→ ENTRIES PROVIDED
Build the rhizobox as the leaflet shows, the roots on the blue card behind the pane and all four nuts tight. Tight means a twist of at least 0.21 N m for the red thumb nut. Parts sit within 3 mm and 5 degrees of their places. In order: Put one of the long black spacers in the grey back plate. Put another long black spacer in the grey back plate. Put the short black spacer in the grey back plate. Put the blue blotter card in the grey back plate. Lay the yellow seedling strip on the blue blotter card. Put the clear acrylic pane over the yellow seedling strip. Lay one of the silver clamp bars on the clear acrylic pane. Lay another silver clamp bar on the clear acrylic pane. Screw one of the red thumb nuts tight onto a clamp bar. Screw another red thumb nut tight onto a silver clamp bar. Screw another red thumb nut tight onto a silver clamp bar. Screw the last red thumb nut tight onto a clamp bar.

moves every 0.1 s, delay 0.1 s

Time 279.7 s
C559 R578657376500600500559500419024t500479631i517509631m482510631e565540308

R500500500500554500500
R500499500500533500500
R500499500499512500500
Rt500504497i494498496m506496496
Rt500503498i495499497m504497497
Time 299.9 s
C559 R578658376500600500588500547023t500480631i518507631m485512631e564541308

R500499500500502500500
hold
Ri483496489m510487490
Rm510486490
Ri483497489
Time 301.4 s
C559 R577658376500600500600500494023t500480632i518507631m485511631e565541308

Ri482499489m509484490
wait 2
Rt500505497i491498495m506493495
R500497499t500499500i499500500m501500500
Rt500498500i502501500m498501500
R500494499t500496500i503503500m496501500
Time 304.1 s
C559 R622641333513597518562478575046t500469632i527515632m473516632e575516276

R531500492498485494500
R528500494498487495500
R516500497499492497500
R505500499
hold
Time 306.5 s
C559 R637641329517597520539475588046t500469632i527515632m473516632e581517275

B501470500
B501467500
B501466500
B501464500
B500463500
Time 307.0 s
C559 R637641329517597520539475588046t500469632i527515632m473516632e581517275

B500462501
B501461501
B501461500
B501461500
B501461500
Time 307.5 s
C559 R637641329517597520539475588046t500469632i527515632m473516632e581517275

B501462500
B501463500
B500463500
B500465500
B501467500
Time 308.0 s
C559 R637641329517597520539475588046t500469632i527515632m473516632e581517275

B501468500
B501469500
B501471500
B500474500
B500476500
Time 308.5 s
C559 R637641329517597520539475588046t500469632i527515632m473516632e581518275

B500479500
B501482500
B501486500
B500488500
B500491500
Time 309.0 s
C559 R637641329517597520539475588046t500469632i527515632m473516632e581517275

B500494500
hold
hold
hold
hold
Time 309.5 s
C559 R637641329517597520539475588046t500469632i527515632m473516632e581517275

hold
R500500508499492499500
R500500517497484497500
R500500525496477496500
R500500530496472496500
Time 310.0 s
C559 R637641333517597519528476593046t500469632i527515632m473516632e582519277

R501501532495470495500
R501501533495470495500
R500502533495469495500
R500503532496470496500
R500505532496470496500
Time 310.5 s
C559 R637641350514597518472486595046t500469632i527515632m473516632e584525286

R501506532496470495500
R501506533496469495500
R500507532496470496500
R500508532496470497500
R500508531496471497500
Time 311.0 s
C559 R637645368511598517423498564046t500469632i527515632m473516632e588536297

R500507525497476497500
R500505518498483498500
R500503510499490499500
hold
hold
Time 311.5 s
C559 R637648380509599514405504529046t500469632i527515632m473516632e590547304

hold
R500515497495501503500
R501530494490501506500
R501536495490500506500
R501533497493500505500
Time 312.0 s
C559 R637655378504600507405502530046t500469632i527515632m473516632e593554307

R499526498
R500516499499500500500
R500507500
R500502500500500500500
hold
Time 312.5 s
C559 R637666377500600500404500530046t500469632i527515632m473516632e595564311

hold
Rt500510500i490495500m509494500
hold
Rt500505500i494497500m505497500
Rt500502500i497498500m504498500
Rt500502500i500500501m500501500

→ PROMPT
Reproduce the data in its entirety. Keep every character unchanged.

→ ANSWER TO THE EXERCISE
Build the rhizobox as the leaflet shows, the roots on the blue card behind the pane and all four nuts tight. Tight means a twist of at least 0.21 N m for the red thumb nut. Parts sit within 3 mm and 5 degrees of their places. In order: Put one of the long black spacers in the grey back plate. Put another long black spacer in the grey back plate. Put the short black spacer in the grey back plate. Put the blue blotter card in the grey back plate. Lay the yellow seedling strip on the blue blotter card. Put the clear acrylic pane over the yellow seedling strip. Lay one of the silver clamp bars on the clear acrylic pane. Lay another silver clamp bar on the clear acrylic pane. Screw one of the red thumb nuts tight onto a clamp bar. Screw another red thumb nut tight onto a silver clamp bar. Screw another red thumb nut tight onto a silver clamp bar. Screw the last red thumb nut tight onto a clamp bar.

moves every 0.1 s, delay 0.1 s

Time 279.7 s
C559 R578657376500600500559500419024t500479631i517509631m482510631e565540308

R500500500500554500500
R500499500500533500500
R500499500499512500500
Rt500504497i494498496m506496496
Rt500503498i495499497m504497497
Time 299.9 s
C559 R578658376500600500588500547023t500480631i518507631m485512631e564541308

R500499500500502500500
hold
Ri483496489m510487490
Rm510486490
Ri483497489
Time 301.4 s
C559 R577658376500600500600500494023t500480632i518507631m485511631e565541308

Ri482499489m509484490
wait 2
Rt500505497i491498495m506493495
R500497499t500499500i499500500m501500500
Rt500498500i502501500m498501500
R500494499t500496500i503503500m496501500
Time 304.1 s
C559 R622641333513597518562478575046t500469632i527515632m473516632e575516276

R531500492498485494500
R528500494498487495500
R516500497499492497500
R505500499
hold
Time 306.5 s
C559 R637641329517597520539475588046t500469632i527515632m473516632e581517275

B501470500
B501467500
B501466500
B501464500
B500463500
Time 307.0 s
C559 R637641329517597520539475588046t500469632i527515632m473516632e581517275

B500462501
B501461501
B501461500
B501461500
B501461500
Time 307.5 s
C559 R637641329517597520539475588046t500469632i527515632m473516632e581517275

B501462500
B501463500
B500463500
B500465500
B501467500
Time 308.0 s
C559 R637641329517597520539475588046t500469632i527515632m473516632e581517275

B501468500
B501469500
B501471500
B500474500
B500476500
Time 308.5 s
C559 R637641329517597520539475588046t500469632i527515632m473516632e581518275

B500479500
B501482500
B501486500
B500488500
B500491500
Time 309.0 s
C559 R637641329517597520539475588046t500469632i527515632m473516632e581517275

B500494500
hold
hold
hold
hold
Time 309.5 s
C559 R637641329517597520539475588046t500469632i527515632m473516632e581517275

hold
R500500508499492499500
R500500517497484497500
R500500525496477496500
R500500530496472496500
Time 310.0 s
C559 R637641333517597519528476593046t500469632i527515632m473516632e582519277

R501501532495470495500
R501501533495470495500
R500502533495469495500
R500503532496470496500
R500505532496470496500
Time 310.5 s
C559 R637641350514597518472486595046t500469632i527515632m473516632e584525286

R501506532496470495500
R501506533496469495500
R500507532496470496500
R500508532496470497500
R500508531496471497500
Time 311.0 s
C559 R637645368511598517423498564046t500469632i527515632m473516632e588536297

R500507525497476497500
R500505518498483498500
R500503510499490499500
hold
hold
Time 311.5 s
C559 R637648380509599514405504529046t500469632i527515632m473516632e590547304

hold
R500515497495501503500
R501530494490501506500
R501536495490500506500
R501533497493500505500
Time 312.0 s
C559 R637655378504600507405502530046t500469632i527515632m473516632e593554307

R499526498
R500516499499500500500
R500507500
R500502500500500500500
hold
Time 312.5 s
C559 R637666377500600500404500530046t500469632i527515632m473516632e595564311

hold
Rt500510500i490495500m509494500
hold
Rt500505500i494497500m505497500
Rt500502500i497498500m504498500
Rt500502500i500500501m500501500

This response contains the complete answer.